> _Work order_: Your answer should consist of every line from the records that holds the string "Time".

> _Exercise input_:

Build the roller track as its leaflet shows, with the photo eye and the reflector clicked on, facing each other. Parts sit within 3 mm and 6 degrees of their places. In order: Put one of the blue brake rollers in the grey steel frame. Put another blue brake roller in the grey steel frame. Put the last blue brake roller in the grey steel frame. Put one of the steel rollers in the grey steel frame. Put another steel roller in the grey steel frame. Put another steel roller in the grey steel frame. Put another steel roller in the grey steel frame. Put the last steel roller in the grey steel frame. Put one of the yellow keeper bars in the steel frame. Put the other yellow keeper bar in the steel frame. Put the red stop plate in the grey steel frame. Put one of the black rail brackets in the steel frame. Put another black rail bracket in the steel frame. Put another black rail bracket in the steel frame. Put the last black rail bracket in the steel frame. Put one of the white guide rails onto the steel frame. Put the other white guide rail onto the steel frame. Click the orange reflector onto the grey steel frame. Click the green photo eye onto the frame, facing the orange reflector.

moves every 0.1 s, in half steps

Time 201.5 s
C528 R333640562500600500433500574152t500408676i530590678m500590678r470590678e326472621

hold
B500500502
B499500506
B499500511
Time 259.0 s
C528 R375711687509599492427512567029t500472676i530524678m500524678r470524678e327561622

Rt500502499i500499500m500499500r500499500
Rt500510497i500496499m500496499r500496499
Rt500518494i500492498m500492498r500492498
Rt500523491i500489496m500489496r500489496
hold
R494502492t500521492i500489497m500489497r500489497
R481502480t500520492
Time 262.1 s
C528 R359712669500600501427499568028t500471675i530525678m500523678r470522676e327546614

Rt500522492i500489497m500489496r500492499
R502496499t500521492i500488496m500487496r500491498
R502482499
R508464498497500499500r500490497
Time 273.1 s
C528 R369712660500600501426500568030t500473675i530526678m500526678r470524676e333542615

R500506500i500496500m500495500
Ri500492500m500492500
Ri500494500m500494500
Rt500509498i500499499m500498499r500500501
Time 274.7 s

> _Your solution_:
Time 201.5 s
Time 259.0 s
Time 262.1 s
Time 273.1 s
Time 274.7 s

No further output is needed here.